L'exonération est donc limitée aux oeuvres effectivement mises en
vente sans englober celles simplement exposées à l'occasion de la
vente ou dont la reproduction servirait à la description des oeuvres
mises en vente. On note que la mesure est non discriminatoire entre galeries et
maisons de vente.
Il s'agit en quelque sorte d'éviter une redondance en ne soumettant pas
au droit de reproduction des oeuvres entrant dans le cadre du droit de suite.
Le dispositif retenu est celui qui résulte du large débat qui a
eu lieu en commission des Lois à l'occasion de l'examen par cette
dernière des amendements extérieurs en deuxième lecture du
projet de loi relatif aux ventes publiques de meubles aux enchères.
Le
texte
est donc
encore en navette
mais votre rapporteur a cru
bon de le reprendre dans le cadre de cette proposition de loi dans la mesure
où il y a vu l'occasion de débattre de la question avec la
ministre de la Culture.
Décision de la commission : Votre commission vous demande
d'adopter cet article.
ARTICLE 3
Octroi d'un crédit
d'impôt
en matière de droits de mutation aux personnes faisant don à
l'État d'une oeuvre d'art, de livres, d'objet de collection ou de
documents de haute valeur artistique ou historique
Commentaire : La mesure proposée - qui n'a jamais
été présentée au Sénat - a pour objet
d'octroyer à toute personne faisant don à l'État d'une
oeuvre d'art, de livres, d'objet de collection ou de documents de haute valeur
artistique ou historique dans les conditions prévues à l'article
1131 du code général des impôts, d'un crédit
d'impôt en matière de droits de mutation, égal au tiers de
la valeur du bien fixée par la commission des dations. On note que le
don peut être fait avec réserve d'usufruit, moyennant une
diminution de la valeur du don calculée suivant le barème du code
général des impôts partageant la valeur d'un bien entre
usufruit et nue-propriété en fonction de l'âge de
l'usufruitier.
Il s'agit d'encourager les manifestations de générosité
des personnes privées par l'octroi d'un avantage fiscal suivant un
principe analogue à celui en vigueur depuis longtemps en matière
d'impôt sur le revenu. L'État prend donc à sa charge sous
forme de déduction du revenu imposable ou de crédit d'impôt
une partie du don effectué par le contribuable.

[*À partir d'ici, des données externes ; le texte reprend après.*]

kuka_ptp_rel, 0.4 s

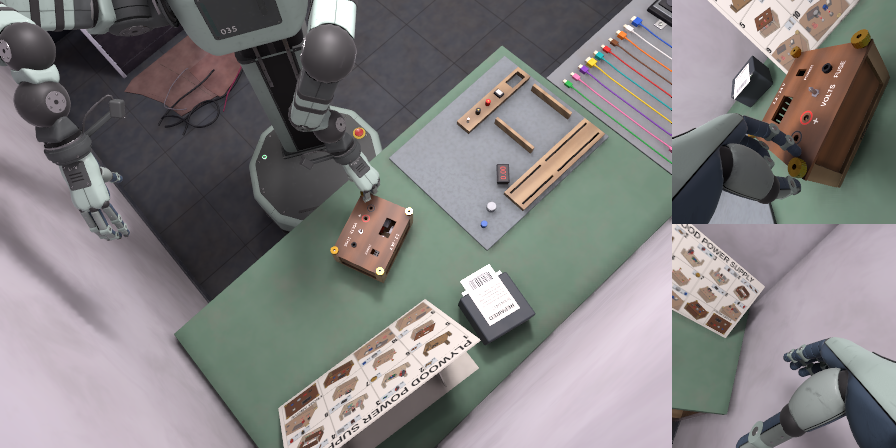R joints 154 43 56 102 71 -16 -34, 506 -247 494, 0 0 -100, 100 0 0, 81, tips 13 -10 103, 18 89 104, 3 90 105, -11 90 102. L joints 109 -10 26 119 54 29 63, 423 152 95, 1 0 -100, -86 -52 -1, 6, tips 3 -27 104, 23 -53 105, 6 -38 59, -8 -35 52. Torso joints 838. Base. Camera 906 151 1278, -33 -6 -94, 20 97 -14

En l'occurrence, le dispositif proposé tend
à rendre plus
incitatif le régime de l'article 1131 du code général des
impôts
en concrétisant une idée contenue dans le
rapport de M. Maurice Aicardi : " l'acquéreur devrait
bénéficier d'un crédit d'impôt (sur le revenu, sur
la fortune, sur les sociétés, droits de mutation) égal
selon les cas à la totalité, si la donation est pure et simple,
ou à une fraction du prix d'acquisition, s'il se réserve un
usufruit limité dans le temps ".
S'agissant d'un mécanisme fiscal novateur, votre commission a
préféré s'en tenir à des paramètres
plutôt restrictifs : limitation du crédit d'impôt aux
seuls droits de mutation, compte tenu des nouvelles possibilités
envisagées en matière d'impôt sur le revenu ; fixation
du crédit d'impôt au niveau relativement modéré du
tiers de la valeur du don, telle qu'agrée par la commission des dations.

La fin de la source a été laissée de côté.